Advanced noise-cancellation technology uses an additional sensor in addition to the standard two audio microphones, and then applies a 3D-vocal algorithm to perform multiple voice processing tasks including background noise cancellation, loudness equalization and general voice enhancement. Removing background noise significantly improves the accuracy rate of automatic speech recognition and voice-call applications for smartphones, tablets and other mobile devices.
An example of how the advanced noise cancellation affects the noisy speech is shown in Figure 1.The upper waveform illustrates the noisy speech which is the superposition of speech and ambient noise (S+N), while the lower waveform shows the clean resulting speech signal after 3D voice processing.
Figure 1: Typical 3D voice processing results on speech and ambient noise
Figure 2 shows a spectrogram, where the upper graph presents the spectrogram of the noisy speech S+N, the lower spectrogram shows the resulting speech signal after 3D voice processing.
Figure 2: Spectrogram of 3D processing on speech and ambient noise
Improved quality for voice communication application by using 3D voice processing
By incorporating the advanced noise cancellation capabilities into smartphones for voice communication, the voice quality can be significantly improved from “poor” to “very good.”
The audio quality of 3D voice processing was compared with standard 2D noise cancellation techniques using the ETSI EG 202 396-1 standard, which defines a method to test quality of noise reduction algorithms objectively. The scale for general quality (GMOS), is on a sliding scale of 1 to 5, with 1 being “bad” and 5 being “excellent.”
Voice quality was compared according to the MOS scores using a standard smartphone with built-in 2D process in different types of noisy environments. As shown in figure 3, the score of the 3D voice processing significantly higher than the standard 2D voice processing.
Figure 3: GMOS as a function of noise type for 3D voice processing and standard 2D voice processing
3D voice processing value added
Third-dimensional voice processing provides a variety of benefit to consumers in addition to improved voice control. It takes the strain out of hearing, being heard and understood in any surroundings when speaking directly in the microphone and in speaker mode. Conference calls can be taken on-the-go, in an office or in a noisy public venue without compromising voice quality or intelligibility. Background sound replacement, with music or other sounds, can provide a potential revenue generator for operators with new services that could be available at a premium like ring tones.

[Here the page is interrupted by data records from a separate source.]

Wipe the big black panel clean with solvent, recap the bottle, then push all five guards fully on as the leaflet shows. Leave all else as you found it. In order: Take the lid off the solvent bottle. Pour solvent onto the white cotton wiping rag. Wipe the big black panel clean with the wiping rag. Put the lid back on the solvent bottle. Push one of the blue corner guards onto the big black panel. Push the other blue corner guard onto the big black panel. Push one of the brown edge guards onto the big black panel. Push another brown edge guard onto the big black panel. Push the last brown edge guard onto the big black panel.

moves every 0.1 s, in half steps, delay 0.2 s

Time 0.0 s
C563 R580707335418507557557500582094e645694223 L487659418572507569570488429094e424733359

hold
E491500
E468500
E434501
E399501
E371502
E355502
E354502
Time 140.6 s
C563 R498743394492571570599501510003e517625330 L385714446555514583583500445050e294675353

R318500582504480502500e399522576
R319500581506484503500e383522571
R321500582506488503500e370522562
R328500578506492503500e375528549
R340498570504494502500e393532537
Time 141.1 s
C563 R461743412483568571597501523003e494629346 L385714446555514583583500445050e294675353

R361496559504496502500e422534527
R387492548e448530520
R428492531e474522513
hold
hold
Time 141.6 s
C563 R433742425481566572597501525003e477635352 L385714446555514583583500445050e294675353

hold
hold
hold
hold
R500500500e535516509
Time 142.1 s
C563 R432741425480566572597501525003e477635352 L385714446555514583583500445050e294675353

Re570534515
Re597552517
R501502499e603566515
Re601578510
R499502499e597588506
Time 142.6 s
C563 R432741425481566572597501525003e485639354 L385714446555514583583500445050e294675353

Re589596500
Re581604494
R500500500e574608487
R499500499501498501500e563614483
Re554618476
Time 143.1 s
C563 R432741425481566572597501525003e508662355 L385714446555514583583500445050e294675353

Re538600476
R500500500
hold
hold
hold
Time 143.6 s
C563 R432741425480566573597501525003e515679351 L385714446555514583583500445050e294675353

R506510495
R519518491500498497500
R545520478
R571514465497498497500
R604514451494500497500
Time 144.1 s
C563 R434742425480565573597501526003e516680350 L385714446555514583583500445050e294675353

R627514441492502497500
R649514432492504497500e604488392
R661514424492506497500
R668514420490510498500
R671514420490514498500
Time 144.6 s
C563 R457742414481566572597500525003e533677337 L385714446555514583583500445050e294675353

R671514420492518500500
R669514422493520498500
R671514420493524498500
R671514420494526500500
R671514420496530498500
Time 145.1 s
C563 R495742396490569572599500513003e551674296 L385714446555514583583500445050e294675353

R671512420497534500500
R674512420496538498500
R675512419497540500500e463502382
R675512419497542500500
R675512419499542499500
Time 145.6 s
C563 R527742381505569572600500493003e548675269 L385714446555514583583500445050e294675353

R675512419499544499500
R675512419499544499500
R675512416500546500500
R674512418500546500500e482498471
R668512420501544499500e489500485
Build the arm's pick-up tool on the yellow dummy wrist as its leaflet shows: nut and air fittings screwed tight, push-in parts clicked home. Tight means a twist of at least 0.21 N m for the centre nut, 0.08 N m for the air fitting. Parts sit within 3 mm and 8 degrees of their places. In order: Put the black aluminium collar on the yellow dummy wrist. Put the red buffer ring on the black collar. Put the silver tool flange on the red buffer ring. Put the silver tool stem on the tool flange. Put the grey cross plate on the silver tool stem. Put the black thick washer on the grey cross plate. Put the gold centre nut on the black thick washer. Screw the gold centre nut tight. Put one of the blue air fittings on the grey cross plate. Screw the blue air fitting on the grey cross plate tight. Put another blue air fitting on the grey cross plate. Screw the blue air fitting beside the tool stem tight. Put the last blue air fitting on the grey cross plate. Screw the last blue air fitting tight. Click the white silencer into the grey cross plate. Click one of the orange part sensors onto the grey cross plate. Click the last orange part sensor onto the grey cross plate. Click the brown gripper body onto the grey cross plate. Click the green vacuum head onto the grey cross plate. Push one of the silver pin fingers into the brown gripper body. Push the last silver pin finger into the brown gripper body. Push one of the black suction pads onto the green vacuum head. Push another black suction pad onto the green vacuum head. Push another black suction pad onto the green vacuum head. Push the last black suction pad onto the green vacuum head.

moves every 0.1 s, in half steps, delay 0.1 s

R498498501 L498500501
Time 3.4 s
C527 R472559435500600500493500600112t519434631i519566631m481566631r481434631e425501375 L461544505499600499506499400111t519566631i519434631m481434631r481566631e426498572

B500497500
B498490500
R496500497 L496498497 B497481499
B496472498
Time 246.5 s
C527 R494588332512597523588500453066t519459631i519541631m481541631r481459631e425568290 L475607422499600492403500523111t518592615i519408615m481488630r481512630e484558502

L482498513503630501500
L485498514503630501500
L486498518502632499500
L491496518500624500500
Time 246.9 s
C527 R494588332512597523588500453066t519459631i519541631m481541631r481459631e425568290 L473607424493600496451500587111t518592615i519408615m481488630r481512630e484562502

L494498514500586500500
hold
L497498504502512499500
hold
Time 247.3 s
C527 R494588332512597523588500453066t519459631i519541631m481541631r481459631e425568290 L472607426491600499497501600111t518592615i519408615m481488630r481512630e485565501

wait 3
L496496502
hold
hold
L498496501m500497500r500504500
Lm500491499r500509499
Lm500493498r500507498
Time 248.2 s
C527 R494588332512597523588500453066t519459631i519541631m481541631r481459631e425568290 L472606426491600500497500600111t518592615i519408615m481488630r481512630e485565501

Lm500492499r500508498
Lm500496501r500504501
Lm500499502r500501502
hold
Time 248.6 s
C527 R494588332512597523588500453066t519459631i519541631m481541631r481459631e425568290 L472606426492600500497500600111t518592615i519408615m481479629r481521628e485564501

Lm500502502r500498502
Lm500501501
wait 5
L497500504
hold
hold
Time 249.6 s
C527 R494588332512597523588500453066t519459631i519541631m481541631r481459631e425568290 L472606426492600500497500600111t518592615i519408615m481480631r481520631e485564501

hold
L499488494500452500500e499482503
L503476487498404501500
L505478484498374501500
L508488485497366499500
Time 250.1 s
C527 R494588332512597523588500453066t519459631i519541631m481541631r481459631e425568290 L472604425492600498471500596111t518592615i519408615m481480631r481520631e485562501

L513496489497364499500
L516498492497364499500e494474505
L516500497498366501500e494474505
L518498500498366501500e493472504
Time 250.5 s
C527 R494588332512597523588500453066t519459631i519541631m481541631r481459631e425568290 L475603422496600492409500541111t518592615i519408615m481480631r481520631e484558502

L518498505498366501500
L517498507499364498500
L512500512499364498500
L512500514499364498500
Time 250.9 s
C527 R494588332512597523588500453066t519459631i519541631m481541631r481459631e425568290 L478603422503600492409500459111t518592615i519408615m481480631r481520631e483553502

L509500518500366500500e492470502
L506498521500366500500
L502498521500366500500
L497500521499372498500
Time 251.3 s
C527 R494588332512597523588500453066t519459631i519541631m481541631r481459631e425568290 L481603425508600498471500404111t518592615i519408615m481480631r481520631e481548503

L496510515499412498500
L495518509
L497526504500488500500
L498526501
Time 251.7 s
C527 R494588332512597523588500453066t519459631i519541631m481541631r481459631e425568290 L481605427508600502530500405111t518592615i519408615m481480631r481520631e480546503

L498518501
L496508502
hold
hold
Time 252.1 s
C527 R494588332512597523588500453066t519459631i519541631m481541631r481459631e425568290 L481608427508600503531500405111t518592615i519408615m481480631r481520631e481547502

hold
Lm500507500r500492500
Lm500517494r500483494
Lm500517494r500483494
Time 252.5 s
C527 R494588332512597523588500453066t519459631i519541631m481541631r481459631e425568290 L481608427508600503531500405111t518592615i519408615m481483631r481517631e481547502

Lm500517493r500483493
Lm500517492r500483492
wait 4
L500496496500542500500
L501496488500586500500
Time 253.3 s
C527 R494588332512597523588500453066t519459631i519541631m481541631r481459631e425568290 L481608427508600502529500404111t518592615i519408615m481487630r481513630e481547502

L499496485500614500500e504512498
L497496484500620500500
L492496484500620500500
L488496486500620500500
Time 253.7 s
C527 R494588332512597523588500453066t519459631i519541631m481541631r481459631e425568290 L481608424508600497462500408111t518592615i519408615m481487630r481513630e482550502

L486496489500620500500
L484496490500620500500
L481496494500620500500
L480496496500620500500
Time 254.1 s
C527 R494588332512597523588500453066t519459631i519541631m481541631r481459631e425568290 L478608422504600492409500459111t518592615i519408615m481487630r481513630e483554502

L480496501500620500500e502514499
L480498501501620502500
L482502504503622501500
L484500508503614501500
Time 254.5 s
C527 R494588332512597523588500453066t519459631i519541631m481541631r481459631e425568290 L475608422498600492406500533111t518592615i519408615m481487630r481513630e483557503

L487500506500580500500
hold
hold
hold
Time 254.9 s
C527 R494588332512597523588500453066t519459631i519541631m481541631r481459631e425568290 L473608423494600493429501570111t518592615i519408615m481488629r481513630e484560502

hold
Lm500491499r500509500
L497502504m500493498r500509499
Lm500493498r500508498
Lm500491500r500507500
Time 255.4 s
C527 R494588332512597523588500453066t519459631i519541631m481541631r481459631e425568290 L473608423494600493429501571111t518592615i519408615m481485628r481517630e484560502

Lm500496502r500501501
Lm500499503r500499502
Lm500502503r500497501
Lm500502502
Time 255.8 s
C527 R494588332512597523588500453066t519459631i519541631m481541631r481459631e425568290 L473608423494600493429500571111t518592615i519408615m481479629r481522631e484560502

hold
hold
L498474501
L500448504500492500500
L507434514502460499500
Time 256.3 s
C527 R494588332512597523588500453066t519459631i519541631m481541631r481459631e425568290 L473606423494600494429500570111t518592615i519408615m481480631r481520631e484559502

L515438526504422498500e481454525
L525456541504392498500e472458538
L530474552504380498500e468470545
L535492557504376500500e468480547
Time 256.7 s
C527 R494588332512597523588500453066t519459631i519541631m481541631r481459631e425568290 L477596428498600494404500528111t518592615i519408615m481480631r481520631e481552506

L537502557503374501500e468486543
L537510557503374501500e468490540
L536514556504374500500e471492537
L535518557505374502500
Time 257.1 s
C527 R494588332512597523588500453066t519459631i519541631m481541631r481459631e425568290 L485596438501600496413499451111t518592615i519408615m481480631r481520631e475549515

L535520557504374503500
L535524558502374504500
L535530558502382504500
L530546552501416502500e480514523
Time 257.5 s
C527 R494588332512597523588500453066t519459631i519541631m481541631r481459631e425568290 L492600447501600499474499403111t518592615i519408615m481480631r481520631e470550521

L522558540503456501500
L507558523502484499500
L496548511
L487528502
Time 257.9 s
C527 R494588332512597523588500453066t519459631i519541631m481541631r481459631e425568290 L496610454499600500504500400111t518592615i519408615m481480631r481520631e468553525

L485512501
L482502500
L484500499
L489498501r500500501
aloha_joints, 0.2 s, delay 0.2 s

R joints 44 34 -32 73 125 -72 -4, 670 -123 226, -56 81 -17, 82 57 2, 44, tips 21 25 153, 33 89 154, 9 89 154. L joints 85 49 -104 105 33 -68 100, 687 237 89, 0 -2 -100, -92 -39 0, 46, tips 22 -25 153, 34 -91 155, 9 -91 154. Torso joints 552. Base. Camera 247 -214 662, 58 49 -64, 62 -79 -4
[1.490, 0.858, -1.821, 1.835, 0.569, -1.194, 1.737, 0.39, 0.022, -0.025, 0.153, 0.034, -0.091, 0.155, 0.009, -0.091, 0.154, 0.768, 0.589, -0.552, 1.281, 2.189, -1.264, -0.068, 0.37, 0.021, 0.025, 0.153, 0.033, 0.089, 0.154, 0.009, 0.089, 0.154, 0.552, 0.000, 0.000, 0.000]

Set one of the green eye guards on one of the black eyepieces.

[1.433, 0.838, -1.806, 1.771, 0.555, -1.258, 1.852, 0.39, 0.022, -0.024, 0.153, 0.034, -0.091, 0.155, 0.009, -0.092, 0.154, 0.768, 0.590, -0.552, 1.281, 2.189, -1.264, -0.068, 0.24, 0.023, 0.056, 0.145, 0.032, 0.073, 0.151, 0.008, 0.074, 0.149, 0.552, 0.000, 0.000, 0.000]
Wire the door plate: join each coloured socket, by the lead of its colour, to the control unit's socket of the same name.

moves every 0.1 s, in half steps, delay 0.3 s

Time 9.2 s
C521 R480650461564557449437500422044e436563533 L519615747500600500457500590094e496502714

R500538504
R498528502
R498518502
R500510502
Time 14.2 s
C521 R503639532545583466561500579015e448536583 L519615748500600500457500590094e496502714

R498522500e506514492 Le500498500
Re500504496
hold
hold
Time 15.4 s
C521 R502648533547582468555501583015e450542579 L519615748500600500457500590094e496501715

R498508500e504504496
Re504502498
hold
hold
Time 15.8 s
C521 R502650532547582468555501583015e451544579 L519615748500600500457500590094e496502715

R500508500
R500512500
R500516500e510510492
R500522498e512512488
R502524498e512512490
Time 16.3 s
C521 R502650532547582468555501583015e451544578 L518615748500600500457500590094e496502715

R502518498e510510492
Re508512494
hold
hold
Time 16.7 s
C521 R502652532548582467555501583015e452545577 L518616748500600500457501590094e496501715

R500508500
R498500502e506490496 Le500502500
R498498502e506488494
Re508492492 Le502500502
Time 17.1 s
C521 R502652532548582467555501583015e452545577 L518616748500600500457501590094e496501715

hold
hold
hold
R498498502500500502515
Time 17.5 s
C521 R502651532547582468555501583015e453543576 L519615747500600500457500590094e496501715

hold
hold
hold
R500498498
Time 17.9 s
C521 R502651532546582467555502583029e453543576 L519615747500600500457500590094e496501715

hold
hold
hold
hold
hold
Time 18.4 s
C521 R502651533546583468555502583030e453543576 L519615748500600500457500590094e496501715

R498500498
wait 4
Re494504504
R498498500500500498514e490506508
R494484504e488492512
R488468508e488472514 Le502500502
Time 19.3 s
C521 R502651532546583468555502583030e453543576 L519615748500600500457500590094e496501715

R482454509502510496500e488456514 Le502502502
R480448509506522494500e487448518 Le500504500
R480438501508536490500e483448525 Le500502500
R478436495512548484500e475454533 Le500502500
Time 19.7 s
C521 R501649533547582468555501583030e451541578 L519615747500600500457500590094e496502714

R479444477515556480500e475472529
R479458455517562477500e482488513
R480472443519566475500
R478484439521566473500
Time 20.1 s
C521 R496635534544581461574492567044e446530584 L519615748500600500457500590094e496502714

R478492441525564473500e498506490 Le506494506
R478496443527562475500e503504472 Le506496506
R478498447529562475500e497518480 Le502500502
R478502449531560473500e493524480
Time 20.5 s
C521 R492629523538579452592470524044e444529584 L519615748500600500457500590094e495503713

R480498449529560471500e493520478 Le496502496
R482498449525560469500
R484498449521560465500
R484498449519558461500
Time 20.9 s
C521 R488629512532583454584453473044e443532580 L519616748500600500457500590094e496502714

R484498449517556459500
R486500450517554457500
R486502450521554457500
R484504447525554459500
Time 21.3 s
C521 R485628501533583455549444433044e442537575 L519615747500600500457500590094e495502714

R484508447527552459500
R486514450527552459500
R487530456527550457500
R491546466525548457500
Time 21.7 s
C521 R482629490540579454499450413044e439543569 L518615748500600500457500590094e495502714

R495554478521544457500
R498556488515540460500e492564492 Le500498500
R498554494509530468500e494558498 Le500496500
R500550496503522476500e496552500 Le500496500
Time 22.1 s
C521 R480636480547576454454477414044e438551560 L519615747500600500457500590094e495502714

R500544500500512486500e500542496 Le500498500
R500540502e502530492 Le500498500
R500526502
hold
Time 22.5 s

For safely and convenience reasons, hands-free operation will often be the first choice with consumers. And yet voice control is just beginning to see its true potential. Test results indicate that 3D voice processing can significantly improve the reliability and usability of voice control enabling it to become a valuable differentiator. With the latest technology the additional benefits can be realized by consumers while enabling operators and consumer electronics manufacturers to also experience a new series of revenue generating products and services.